Мы уже собирались убраться восвояси, две мои кулёмы и я, но тут Робер–крыса замахал своим радио из угла за дверью, который он для нас забил, явившись раньше всех, и мы одновременно осели прямо на жесткий пол.
— Черт, да погодите. Нужно устроиться по–нормальному. Смотрите, я все приготовил.
Он натащил картонок и газетных пачек: все это плюс моя перина, Квазина неподъемная подушка да Саллины ляжки — и три четверти часа спустя мы устроились хоть и в тесноте, но в тепле, и Робер, человек слова, пустил по кругу бутылку.
Минуты счастья длятся недолго, и надо уметь ценить их. Мы так и сделали, и долго это не продлилось. Когда в животе у Квази заурчало, я поняла, что хочу есть: жевать было нечего.
Салли обратила к нам свой лик продувной мадонны. Я кое–что заметила в отсвете уличного фонаря. Сжав большими пальцами ее щеки, я почувствовала внутри какие–то твердые кусочки.
— Поделись, Салли!
Она изо всех сил затрясла головой. Я надавила посильнее, и среди развала старых кариесных зубов показались кусочки сахара, несмотря на все ее усилия плотнее сжать губы.
— Ну–ка, быстро проглоти все это и скажи, где остальное.
Внезапно вспыхнул свет. У Робера был электрический фонарик.
Я перетрясла ее нейлоновый рюкзак, потом рюкзак с распродажи, потом маленькую сумочку, закрепленную на поясе юбки. И вдруг ляжкой почувствовала какой–то твердый ком. На Салли все влажное. Я сунула руки в многочисленные прорехи, которые проветривали ее исподнее, и обнаружила золотое дно. Два гигантских кармана были забиты всем, что ей удавалось ухватить, проходя по террасам кафе: как обычно, сахар, огрызки сэндвичей, листья салата, кружочки помидоров, половинка яблока, маленькие шоколадки. И все почти свежее. Спасены.

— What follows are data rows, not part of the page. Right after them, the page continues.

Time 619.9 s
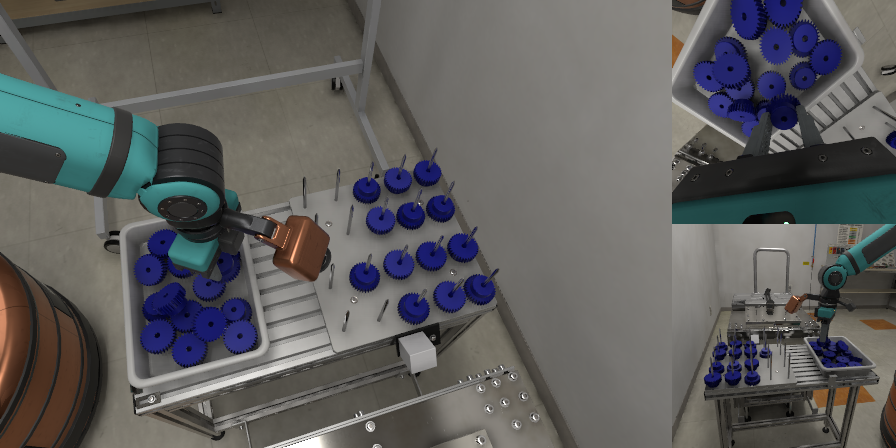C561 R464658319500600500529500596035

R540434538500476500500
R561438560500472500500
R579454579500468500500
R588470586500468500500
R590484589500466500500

Я поделила провизию, и каждый съел свою долю. Пачка газет оставалась нетронутой, потому что их постилают, только когда собираются спать, и я взяла фонарик Робера, несмотря на его протесты относительно батареек. Но у меня теперь было волшебное слово:
— Хочешь услышать продолжение? Тогда выкладывай фонарик.
Я искала сегодняшнюю газету, надеясь в рубрике происшествий прочесть что–нибудь о моем убийстве, когда вдруг с первой полосы «Франс Суар» прямо мне в лицо бросился Хуго Мейерганц, эксгумированный из моей истории и явившийся прямиком в нашу коллективную реальность. Хуго с его аристократическим лицом, постаревшим, но по–прежнему обаятельным. Заголовок гласил: «Французский продюсер с американской хваткой. Хуго Мейерганц: французское кино выходит на мировую арену».
Хуго осуществил свою мечту. Я попыталась за него порадоваться, но без особого успеха, и вдруг в моей голове что–то щелкнуло. Ну конечно же, Хуго. Как я сразу не сообразила.
Я подсунула газету под ягодицы, оставив ее на потом, и бдение началось с доброго глотка по кругу. У нас появились свои ритуалы.